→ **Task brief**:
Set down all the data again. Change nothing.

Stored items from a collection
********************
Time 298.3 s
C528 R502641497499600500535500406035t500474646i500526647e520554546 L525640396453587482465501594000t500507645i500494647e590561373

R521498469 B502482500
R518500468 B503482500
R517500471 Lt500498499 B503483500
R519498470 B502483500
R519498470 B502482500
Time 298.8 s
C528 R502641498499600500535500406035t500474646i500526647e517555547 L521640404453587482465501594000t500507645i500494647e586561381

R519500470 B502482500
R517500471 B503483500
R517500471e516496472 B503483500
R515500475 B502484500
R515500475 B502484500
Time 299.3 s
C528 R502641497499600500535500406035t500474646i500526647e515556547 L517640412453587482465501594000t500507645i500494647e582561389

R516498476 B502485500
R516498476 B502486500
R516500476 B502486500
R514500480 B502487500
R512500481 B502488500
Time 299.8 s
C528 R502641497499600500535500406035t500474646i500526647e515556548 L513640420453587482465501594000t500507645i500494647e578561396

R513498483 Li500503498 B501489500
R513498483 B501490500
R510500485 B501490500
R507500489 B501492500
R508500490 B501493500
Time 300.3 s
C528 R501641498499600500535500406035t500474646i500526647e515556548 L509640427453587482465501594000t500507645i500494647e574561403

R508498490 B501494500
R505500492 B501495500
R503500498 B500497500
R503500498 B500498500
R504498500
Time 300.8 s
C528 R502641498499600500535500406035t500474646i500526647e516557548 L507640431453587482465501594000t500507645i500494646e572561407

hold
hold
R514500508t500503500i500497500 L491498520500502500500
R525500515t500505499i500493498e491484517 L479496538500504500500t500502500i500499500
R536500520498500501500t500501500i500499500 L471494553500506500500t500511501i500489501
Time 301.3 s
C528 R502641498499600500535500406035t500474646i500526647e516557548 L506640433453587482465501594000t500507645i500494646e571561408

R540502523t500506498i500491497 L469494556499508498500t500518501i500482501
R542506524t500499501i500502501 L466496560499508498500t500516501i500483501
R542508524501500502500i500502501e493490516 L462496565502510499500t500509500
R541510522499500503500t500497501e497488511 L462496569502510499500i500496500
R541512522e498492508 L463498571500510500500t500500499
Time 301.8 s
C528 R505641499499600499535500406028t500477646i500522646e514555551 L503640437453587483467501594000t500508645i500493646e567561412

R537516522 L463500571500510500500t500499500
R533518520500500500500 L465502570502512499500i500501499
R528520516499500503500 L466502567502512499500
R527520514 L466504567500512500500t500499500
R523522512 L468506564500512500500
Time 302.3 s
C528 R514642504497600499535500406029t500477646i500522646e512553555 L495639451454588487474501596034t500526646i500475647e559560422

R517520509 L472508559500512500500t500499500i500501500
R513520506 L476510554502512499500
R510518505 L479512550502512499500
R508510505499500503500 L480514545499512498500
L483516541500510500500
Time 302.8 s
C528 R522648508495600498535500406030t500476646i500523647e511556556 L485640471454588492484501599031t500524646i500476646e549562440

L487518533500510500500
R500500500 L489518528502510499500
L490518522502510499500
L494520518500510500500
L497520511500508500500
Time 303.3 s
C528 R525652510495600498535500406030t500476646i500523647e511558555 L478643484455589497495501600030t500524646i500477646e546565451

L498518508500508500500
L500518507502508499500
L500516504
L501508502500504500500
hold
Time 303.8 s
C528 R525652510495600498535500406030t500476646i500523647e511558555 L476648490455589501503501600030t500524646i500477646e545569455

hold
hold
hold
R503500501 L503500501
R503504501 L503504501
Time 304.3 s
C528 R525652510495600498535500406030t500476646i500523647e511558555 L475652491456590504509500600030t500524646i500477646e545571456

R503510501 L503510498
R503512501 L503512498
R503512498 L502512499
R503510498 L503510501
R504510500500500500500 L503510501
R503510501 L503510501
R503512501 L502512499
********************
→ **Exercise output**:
Time 298.3 s
C528 R502641497499600500535500406035t500474646i500526647e520554546 L525640396453587482465501594000t500507645i500494647e590561373

R521498469 B502482500
R518500468 B503482500
R517500471 Lt500498499 B503483500
R519498470 B502483500
R519498470 B502482500
Time 298.8 s
C528 R502641498499600500535500406035t500474646i500526647e517555547 L521640404453587482465501594000t500507645i500494647e586561381

R519500470 B502482500
R517500471 B503483500
R517500471e516496472 B503483500
R515500475 B502484500
R515500475 B502484500
Time 299.3 s
C528 R502641497499600500535500406035t500474646i500526647e515556547 L517640412453587482465501594000t500507645i500494647e582561389

R516498476 B502485500
R516498476 B502486500
R516500476 B502486500
R514500480 B502487500
R512500481 B502488500
Time 299.8 s
C528 R502641497499600500535500406035t500474646i500526647e515556548 L513640420453587482465501594000t500507645i500494647e578561396

R513498483 Li500503498 B501489500
R513498483 B501490500
R510500485 B501490500
R507500489 B501492500
R508500490 B501493500
Time 300.3 s
C528 R501641498499600500535500406035t500474646i500526647e515556548 L509640427453587482465501594000t500507645i500494647e574561403

R508498490 B501494500
R505500492 B501495500
R503500498 B500497500
R503500498 B500498500
R504498500
Time 300.8 s
C528 R502641498499600500535500406035t500474646i500526647e516557548 L507640431453587482465501594000t500507645i500494646e572561407

hold
hold
R514500508t500503500i500497500 L491498520500502500500
R525500515t500505499i500493498e491484517 L479496538500504500500t500502500i500499500
R536500520498500501500t500501500i500499500 L471494553500506500500t500511501i500489501
Time 301.3 s
C528 R502641498499600500535500406035t500474646i500526647e516557548 L506640433453587482465501594000t500507645i500494646e571561408

R540502523t500506498i500491497 L469494556499508498500t500518501i500482501
R542506524t500499501i500502501 L466496560499508498500t500516501i500483501
R542508524501500502500i500502501e493490516 L462496565502510499500t500509500
R541510522499500503500t500497501e497488511 L462496569502510499500i500496500
R541512522e498492508 L463498571500510500500t500500499
Time 301.8 s
C528 R505641499499600499535500406028t500477646i500522646e514555551 L503640437453587483467501594000t500508645i500493646e567561412

R537516522 L463500571500510500500t500499500
R533518520500500500500 L465502570502512499500i500501499
R528520516499500503500 L466502567502512499500
R527520514 L466504567500512500500t500499500
R523522512 L468506564500512500500
Time 302.3 s
C528 R514642504497600499535500406029t500477646i500522646e512553555 L495639451454588487474501596034t500526646i500475647e559560422

R517520509 L472508559500512500500t500499500i500501500
R513520506 L476510554502512499500
R510518505 L479512550502512499500
R508510505499500503500 L480514545499512498500
L483516541500510500500
Time 302.8 s
C528 R522648508495600498535500406030t500476646i500523647e511556556 L485640471454588492484501599031t500524646i500476646e549562440

L487518533500510500500
R500500500 L489518528502510499500
L490518522502510499500
L494520518500510500500
L497520511500508500500
Time 303.3 s
C528 R525652510495600498535500406030t500476646i500523647e511558555 L478643484455589497495501600030t500524646i500477646e546565451

L498518508500508500500
L500518507502508499500
L500516504
L501508502500504500500
hold
Time 303.8 s
C528 R525652510495600498535500406030t500476646i500523647e511558555 L476648490455589501503501600030t500524646i500477646e545569455

hold
hold
hold
R503500501 L503500501
R503504501 L503504501
Time 304.3 s
C528 R525652510495600498535500406030t500476646i500523647e511558555 L475652491456590504509500600030t500524646i500477646e545571456

R503510501 L503510498
R503512501 L503512498
R503512498 L502512499
R503510498 L503510501
R504510500500500500500 L503510501
R503510501 L503510501
R503512501 L502512499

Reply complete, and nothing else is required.